Streaming out from the center of the galaxy M87 like a cosmic searchlight is one of nature’s most amazing phenomena, a black-hole-powered jet of electrons and other sub-atomic particles traveling at nearly the speed of light. In this NASA Hubble Space Telescope image, the blue of the jet contrasts with the yellow glow from the combined light of billions of unseen stars and the yellow, point-like globular clusters that make up this galaxy.

At first glance, M87 (also known as NGC 4486) appears to be an ordinary giant elliptical galaxy; one of many ellipticals in the nearby Virgo cluster of galaxies. However, as early as 1918, astronomer H.D. Curtis noted a “curious straight ray” protruding from M87. In the 1950s when the field of radio was blossoming, one of the brightest radio sources in the sky, Virgo A, was discovered to be associated with M87 and its jet.

After decades of study, prompted by these discoveries, the source of this incredible amount of energy powering the jet has become clear. Lying at the center of M87 is a supermassive black hole, which has swallowed up a mass equivalent to 2 billion times the mass of our Sun. The jet originates in the disk of superheated gas swirling around this black hole and is propelled and concentrated by the intense, twisted magnetic fields trapped within this plasma. The light that we see (and the radio emission) is produced by electrons twisting along magnetic field lines in the jet, a process known as synchrotron radiation, which gives the jet its bluish tint.

M87 is one of the nearest and is the most well-studied extragalactic jet, but many others exist. Wherever a massive black hole is feeding on a particularly rich diet of disrupted stars, gas, and dust, the conditions are right for the formation of a jet. Interestingly, a similar phenomenon occurs around young stars, though at much smaller scales and energies.
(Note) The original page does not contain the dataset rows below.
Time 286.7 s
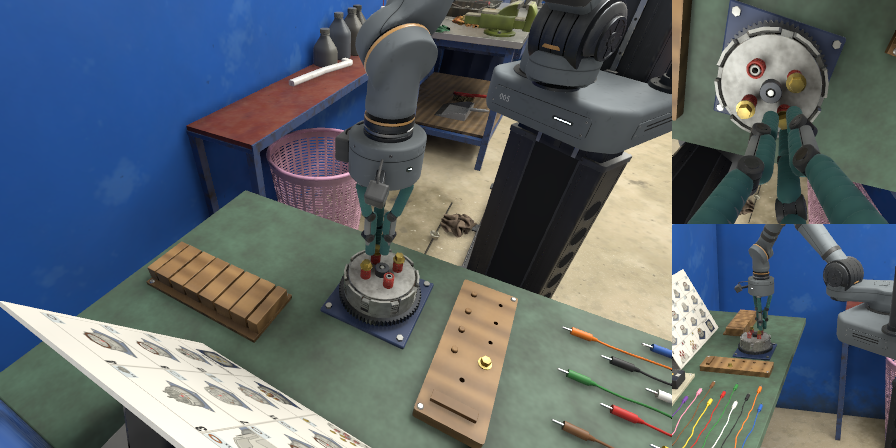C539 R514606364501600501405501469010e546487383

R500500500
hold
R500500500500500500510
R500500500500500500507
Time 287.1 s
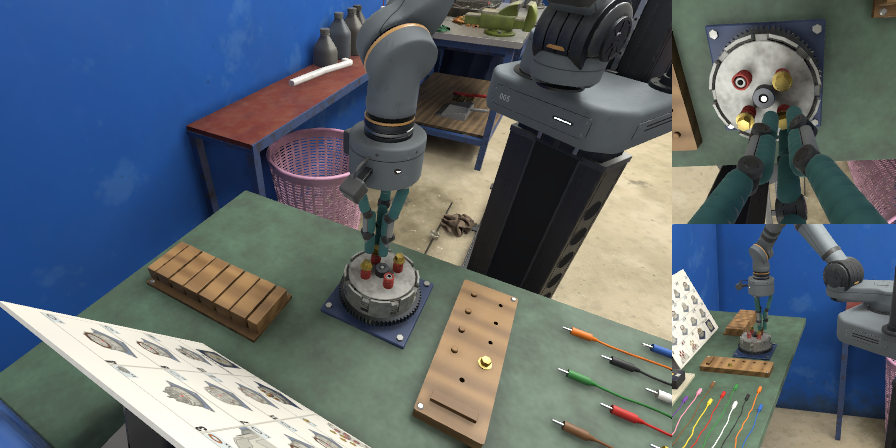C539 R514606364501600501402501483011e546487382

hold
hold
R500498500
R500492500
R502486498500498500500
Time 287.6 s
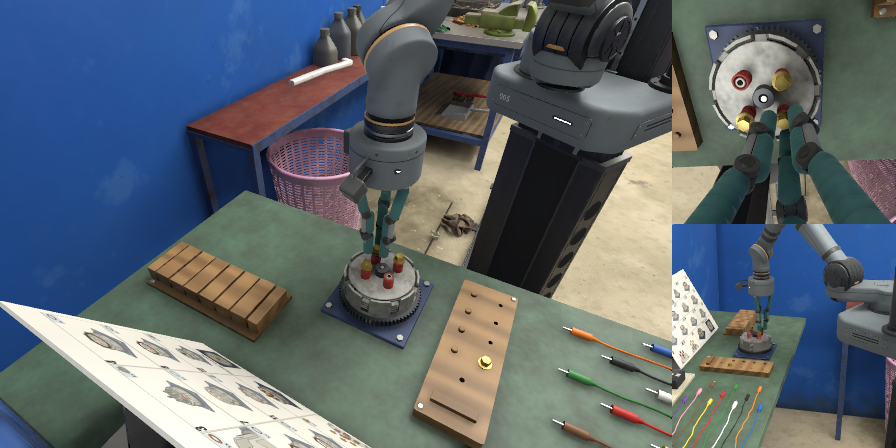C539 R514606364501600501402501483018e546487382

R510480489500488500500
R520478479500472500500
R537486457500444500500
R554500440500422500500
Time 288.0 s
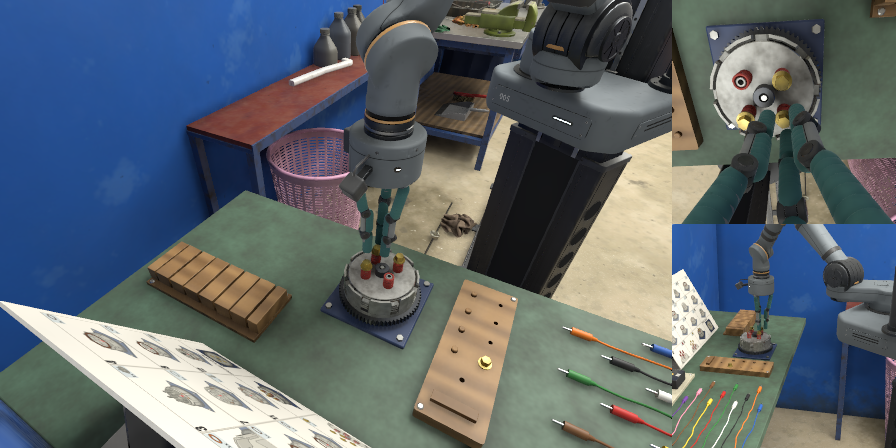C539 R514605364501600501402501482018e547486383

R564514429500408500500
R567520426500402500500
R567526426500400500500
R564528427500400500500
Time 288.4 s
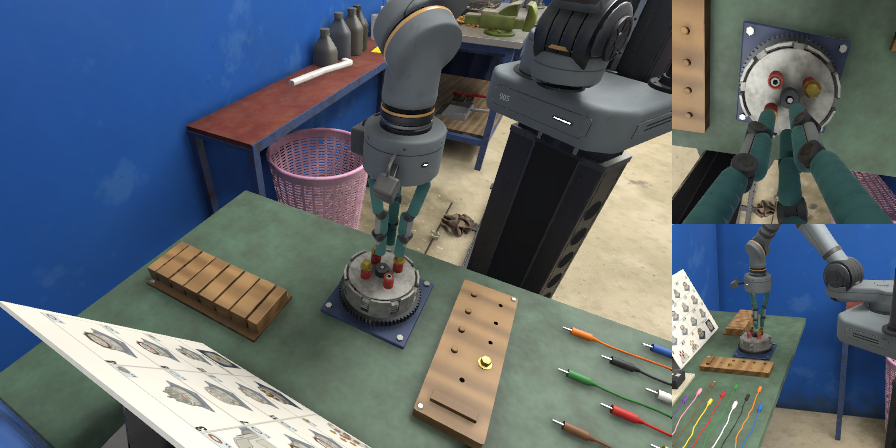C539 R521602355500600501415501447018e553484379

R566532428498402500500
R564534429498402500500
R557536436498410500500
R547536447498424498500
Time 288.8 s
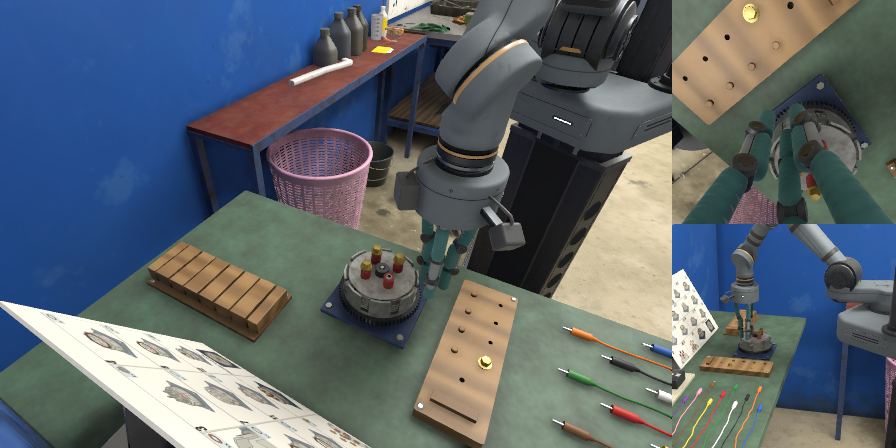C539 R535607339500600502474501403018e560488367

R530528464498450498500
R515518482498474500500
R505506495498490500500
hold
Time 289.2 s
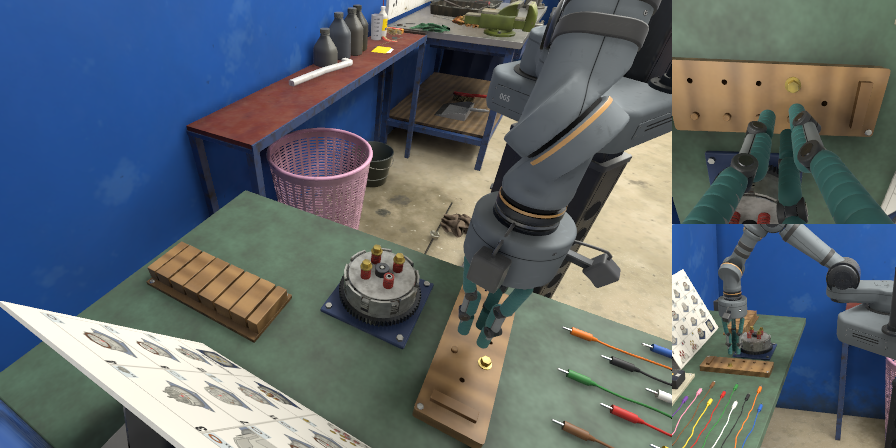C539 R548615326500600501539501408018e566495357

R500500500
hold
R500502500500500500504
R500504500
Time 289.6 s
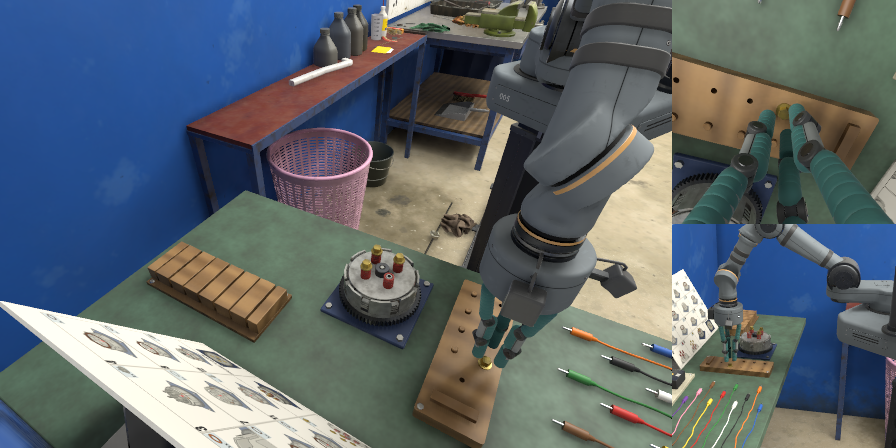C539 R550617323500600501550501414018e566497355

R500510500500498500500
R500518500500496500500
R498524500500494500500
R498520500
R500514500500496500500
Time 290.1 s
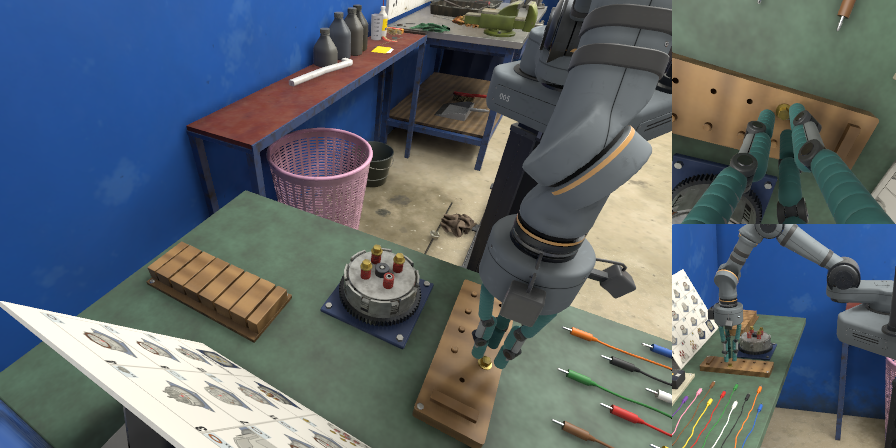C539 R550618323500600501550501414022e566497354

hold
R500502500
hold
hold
At a distance of 50 million light-years, M87 is too distant for Hubble to discern individual stars. The dozens of star-like points swarming about M87 are, instead, themselves clusters of hundreds of thousands of stars each. An estimated 15,000 globular clusters formed very early in the history of this galaxy and are older than the second generation of stars, which huddle closer to the center of the galaxy.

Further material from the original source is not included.